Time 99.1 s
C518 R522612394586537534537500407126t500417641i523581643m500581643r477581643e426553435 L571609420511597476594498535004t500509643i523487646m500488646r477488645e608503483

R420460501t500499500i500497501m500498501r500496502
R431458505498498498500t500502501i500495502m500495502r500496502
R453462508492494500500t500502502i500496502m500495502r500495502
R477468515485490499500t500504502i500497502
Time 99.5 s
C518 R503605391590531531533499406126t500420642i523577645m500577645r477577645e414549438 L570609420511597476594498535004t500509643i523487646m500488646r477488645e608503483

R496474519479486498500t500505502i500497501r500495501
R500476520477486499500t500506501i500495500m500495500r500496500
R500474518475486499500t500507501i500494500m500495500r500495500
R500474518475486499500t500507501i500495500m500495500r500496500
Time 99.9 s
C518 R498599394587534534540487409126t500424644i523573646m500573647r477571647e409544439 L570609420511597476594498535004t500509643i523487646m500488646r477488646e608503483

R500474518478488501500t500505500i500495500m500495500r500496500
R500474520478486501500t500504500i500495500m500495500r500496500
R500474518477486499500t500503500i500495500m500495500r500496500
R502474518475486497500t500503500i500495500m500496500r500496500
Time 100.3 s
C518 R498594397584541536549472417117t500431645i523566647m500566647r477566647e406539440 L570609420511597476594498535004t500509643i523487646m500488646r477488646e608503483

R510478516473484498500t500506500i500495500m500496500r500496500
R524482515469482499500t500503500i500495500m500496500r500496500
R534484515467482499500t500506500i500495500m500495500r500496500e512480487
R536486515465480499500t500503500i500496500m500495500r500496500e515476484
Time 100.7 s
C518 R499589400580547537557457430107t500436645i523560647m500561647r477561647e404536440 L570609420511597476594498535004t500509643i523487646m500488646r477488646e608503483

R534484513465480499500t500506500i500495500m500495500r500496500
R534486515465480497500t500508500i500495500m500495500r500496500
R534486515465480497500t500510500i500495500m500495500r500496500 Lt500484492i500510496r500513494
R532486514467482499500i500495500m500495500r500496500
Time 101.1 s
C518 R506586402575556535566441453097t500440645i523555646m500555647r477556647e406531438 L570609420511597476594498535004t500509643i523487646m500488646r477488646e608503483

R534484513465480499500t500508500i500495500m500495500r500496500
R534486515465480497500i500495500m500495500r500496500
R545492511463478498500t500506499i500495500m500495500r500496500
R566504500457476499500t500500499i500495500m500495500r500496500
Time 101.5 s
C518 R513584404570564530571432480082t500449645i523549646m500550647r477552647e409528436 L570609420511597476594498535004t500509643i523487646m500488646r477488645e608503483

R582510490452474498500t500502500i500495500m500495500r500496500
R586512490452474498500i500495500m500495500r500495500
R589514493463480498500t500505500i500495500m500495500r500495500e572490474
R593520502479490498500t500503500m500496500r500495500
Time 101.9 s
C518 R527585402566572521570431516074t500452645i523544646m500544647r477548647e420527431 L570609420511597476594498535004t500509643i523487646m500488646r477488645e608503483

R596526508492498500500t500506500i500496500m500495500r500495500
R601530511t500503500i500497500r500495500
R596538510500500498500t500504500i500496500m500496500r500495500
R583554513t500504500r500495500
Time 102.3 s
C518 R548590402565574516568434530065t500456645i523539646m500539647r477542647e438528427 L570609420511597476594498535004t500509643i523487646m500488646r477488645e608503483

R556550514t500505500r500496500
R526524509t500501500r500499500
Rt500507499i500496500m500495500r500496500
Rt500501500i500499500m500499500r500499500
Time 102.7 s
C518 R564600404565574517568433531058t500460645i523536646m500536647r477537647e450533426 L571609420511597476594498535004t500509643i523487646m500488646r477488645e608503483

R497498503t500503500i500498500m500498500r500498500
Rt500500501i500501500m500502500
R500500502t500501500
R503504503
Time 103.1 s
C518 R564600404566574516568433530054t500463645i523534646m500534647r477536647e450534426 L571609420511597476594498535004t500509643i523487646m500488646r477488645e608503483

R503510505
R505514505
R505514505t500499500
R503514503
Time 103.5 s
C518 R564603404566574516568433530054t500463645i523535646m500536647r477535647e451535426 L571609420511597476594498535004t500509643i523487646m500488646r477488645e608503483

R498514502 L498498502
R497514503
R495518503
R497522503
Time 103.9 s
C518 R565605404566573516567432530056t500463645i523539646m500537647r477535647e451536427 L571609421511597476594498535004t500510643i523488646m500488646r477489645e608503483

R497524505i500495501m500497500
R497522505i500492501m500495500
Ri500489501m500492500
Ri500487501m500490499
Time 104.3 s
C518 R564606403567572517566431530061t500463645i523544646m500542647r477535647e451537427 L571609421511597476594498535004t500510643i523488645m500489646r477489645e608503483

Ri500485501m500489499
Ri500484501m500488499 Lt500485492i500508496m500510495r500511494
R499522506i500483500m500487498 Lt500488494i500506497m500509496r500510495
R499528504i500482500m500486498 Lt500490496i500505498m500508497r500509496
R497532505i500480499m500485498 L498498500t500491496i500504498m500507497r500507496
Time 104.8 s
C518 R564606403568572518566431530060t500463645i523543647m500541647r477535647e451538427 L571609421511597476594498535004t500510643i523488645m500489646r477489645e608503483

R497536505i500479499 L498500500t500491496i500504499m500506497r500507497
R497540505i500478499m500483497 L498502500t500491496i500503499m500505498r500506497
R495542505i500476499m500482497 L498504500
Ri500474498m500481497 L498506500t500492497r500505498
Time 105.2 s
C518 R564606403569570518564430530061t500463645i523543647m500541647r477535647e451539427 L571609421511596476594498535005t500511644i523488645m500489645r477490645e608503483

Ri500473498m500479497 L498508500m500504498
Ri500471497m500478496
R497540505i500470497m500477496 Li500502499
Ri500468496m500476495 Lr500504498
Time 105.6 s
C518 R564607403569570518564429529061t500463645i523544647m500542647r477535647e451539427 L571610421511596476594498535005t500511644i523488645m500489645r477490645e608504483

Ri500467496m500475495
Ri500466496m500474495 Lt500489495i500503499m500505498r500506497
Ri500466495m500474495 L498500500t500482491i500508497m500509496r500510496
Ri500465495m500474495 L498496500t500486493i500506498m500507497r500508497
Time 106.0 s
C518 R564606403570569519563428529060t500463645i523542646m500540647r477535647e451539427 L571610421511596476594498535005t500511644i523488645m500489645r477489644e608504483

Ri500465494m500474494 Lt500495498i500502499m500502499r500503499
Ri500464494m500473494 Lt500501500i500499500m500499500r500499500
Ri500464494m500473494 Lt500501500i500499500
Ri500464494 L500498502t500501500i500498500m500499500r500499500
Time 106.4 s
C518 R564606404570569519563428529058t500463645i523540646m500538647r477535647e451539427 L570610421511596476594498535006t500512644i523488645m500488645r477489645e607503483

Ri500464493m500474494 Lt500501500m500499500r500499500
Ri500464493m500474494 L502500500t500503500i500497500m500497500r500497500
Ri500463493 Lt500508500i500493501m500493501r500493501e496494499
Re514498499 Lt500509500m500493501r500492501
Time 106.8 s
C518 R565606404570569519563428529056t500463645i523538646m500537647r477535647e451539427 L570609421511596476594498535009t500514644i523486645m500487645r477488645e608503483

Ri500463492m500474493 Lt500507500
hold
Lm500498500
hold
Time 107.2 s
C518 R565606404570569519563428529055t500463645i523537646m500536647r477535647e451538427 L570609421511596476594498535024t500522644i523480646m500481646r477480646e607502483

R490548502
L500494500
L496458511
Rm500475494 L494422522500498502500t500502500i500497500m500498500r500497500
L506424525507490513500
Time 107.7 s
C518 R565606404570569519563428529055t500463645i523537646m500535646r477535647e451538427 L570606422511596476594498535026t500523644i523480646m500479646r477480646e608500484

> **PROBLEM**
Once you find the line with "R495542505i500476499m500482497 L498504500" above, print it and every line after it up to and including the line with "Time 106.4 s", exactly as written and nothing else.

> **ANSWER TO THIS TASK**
R495542505i500476499m500482497 L498504500
Ri500474498m500481497 L498506500t500492497r500505498
Time 105.2 s
C518 R564606403569570518564430530061t500463645i523543647m500541647r477535647e451539427 L571609421511596476594498535005t500511644i523488645m500489645r477490645e608503483

Ri500473498m500479497 L498508500m500504498
Ri500471497m500478496
R497540505i500470497m500477496 Li500502499
Ri500468496m500476495 Lr500504498
Time 105.6 s
C518 R564607403569570518564429529061t500463645i523544647m500542647r477535647e451539427 L571610421511596476594498535005t500511644i523488645m500489645r477490645e608504483

Ri500467496m500475495
Ri500466496m500474495 Lt500489495i500503499m500505498r500506497
Ri500466495m500474495 L498500500t500482491i500508497m500509496r500510496
Ri500465495m500474495 L498496500t500486493i500506498m500507497r500508497
Time 106.0 s
C518 R564606403570569519563428529060t500463645i523542646m500540647r477535647e451539427 L571610421511596476594498535005t500511644i523488645m500489645r477489644e608504483

Ri500465494m500474494 Lt500495498i500502499m500502499r500503499
Ri500464494m500473494 Lt500501500i500499500m500499500r500499500
Ri500464494m500473494 Lt500501500i500499500
Ri500464494 L500498502t500501500i500498500m500499500r500499500
Time 106.4 s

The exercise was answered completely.